One True God – Tech

Earlier, the elder would be able to recede to the life of a teacher or rest, to enjoy the fruits of his work through his family and be a source of guidance and wisdom. The young would wander amidst and learn about themselves, their trades and their human connections into adulthood. Tech, or the machine, like most human systems, has a tendency to cancerously expand by consuming labor. But unlike other systems, it is self-improving and is able to simplify labor and bring its virtue to those that were previously free from it. Now, it cannot just get by with the efforts of younger adults and middle aged bodies – it needs more.

Now the elder could see his work, live longer to catch new illnesses, and then reach the cafeteria through a ramp (the magnifier on his screen, the insurance and the ramp were required by some law) – work was all he has, since there was no one else back home.

And then the machine got faster, so now it needs even younger bodies which have quick reflexes, low attention, high anxiety and sleepless dreams (the screens, the pills and the ideas were also requied by some law). Eventually, the much-predicted cybernetic fusion of tech and labor will happen with the pre-teen Tiktok celebrity wired into a headset taking your order at the McDonald’s drive-through. Screens are all she has, since there is no one else back at home.

But the machine is generous to you. It lets you work from the comfort of your home so that you only step out to buy. And in the drive-through line you notice the prices increase and portions become smaller, but you still think it is nothing compared to the coming tax-hike (paying for Fame University loans, preserving a corrupt puppet regime and grandpa’s social security also required by some law). Your desk, your work, your ‘productivity station’ is all you have, since there is no one else here at home.

Old Car Smell

The carcinogenic new car smell is often prized and romanticized, but we never mention the smell of old cars; part motor oil, part petrichor – the smell of the road and the trips it had been on. And now that too is a rarity to come across, because how the design of the vehicle-cabins has evolved.

In the years when cars did not ship at default with an air conditioner and all there was a fan, the body was not designed to seal the environment within the car from the elements, at least not in the same way as it is done today. And as the car would get older, the smell of the road crept in. The lack of comfort compared to the modern car could also be a sign of the machine being closer to its environment than it is now, distant from our range of comforts yet more truthful to what it was and which soaked in everything it had gone through. In these cars, just by the mere smell, one could accurately guess where they had been parked and whether people took care of them or not, or even whether they drove them too much or too little. Car fresheners would also ride the strong foundation of these natural smells, unlike today where they just hit you in the face with the sweaty smell of a closed air conditioned chamber. The only thing I can accurately guess in the modern car is whether someone ate an EggMcMuffin in it in the past two days. And maybe there is a hint of this old car smell on an old public bus, but it still lacks the personal character and lies in public space and use.

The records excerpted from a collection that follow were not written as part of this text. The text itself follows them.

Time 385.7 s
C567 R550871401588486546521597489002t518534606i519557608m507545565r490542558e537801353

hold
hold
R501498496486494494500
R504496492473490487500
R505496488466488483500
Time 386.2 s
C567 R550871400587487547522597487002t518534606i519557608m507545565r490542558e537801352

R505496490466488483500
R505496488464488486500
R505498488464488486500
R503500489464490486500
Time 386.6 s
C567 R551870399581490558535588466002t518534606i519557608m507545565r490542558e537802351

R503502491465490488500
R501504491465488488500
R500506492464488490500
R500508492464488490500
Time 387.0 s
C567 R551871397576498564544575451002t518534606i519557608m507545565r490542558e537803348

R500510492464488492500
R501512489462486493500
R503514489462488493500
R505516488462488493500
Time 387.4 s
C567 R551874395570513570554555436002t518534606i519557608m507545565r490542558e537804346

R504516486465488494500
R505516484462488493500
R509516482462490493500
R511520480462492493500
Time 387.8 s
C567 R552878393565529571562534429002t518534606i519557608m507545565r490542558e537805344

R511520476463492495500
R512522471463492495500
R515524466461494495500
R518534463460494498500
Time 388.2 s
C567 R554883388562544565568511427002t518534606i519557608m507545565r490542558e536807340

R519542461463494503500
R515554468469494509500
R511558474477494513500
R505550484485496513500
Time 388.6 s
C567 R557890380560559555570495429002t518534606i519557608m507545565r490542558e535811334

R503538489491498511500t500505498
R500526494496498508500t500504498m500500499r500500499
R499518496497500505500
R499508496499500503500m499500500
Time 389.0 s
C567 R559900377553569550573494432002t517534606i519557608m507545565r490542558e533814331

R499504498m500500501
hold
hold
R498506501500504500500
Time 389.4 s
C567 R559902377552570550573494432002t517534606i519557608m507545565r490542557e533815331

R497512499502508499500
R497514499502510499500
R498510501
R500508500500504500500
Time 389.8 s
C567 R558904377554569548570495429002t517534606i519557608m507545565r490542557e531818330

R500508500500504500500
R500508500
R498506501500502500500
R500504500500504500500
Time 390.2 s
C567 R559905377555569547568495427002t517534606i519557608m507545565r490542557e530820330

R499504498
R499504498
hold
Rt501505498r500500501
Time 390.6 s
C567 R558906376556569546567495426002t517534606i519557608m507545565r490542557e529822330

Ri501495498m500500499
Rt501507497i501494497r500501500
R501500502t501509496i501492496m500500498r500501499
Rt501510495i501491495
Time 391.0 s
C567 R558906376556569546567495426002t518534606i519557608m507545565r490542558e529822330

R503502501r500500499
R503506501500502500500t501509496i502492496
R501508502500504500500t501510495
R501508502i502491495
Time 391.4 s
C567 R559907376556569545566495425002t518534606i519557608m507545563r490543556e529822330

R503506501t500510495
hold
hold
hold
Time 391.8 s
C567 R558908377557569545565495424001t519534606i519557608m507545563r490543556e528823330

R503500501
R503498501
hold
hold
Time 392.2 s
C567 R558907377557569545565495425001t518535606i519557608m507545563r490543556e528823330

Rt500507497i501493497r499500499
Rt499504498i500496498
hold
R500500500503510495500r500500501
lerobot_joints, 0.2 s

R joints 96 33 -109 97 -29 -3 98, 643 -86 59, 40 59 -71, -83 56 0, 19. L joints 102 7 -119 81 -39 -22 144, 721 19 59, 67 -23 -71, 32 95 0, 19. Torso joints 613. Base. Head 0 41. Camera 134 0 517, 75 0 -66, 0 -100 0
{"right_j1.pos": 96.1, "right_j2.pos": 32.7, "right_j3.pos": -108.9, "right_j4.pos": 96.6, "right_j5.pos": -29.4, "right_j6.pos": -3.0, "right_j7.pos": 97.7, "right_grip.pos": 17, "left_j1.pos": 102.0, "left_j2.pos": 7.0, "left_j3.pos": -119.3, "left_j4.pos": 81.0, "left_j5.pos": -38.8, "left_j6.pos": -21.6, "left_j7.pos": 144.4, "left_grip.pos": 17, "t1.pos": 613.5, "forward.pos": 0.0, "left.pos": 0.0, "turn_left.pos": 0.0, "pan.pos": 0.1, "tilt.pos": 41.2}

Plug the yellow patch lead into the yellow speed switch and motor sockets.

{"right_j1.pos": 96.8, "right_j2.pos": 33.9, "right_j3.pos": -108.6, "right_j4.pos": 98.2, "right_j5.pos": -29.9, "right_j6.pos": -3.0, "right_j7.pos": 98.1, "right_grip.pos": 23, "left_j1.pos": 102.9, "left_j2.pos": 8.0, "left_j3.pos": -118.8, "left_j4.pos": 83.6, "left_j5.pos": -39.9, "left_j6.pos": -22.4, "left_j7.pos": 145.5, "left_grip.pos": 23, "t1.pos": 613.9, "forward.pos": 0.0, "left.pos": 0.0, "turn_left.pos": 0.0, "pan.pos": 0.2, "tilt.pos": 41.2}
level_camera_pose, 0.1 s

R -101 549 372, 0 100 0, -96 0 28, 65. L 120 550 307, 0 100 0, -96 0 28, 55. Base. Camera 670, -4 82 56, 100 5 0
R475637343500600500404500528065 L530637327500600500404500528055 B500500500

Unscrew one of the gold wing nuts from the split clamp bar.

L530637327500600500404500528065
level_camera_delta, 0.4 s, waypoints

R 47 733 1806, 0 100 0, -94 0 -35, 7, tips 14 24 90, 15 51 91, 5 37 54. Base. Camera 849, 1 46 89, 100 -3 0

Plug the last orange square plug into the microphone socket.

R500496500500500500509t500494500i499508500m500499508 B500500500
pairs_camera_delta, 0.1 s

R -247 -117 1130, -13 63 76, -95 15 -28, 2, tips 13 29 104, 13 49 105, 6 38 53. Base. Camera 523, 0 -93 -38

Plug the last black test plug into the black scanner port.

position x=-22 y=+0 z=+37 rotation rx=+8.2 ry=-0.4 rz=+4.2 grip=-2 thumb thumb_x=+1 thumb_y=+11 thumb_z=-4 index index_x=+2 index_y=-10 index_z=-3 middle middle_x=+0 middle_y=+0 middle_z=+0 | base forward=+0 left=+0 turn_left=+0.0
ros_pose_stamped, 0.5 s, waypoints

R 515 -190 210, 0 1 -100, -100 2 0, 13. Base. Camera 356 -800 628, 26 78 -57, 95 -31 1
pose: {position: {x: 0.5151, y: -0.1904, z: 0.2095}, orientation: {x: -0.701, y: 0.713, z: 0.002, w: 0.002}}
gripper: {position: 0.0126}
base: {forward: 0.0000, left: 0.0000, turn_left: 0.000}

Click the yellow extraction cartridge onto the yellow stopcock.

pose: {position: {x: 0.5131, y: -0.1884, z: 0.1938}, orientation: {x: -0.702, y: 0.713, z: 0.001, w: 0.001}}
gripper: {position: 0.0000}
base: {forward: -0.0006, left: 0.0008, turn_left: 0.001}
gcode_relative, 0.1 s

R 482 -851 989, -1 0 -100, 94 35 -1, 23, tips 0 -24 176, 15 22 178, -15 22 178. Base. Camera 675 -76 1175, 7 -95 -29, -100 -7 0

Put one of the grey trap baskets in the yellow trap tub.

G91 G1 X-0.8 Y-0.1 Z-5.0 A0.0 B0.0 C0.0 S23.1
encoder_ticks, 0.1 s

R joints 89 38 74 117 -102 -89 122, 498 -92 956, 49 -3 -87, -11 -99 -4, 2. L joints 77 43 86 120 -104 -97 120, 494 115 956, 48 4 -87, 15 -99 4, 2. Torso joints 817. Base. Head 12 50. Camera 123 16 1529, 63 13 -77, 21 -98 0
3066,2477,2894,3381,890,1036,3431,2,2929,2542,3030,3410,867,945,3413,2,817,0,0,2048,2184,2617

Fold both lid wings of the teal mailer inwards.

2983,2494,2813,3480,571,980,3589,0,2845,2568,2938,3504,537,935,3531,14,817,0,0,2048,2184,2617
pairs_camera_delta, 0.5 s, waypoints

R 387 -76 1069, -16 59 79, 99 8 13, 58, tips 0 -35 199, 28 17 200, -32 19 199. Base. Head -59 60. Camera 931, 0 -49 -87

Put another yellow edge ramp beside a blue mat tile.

But hey, now we are far from that, cars are not cars anymore – just electric carts which you would not even have to drive in a few years. But blessed would be those who saw the automobile at its most raw – a man made machine which was very much a part of its environment, with its own unique smell. Among the various descriptable and undescriptable, tangible and intangible feelings of driving and owning a car, the smell will also be something we will miss when we entirely stop driving as a society.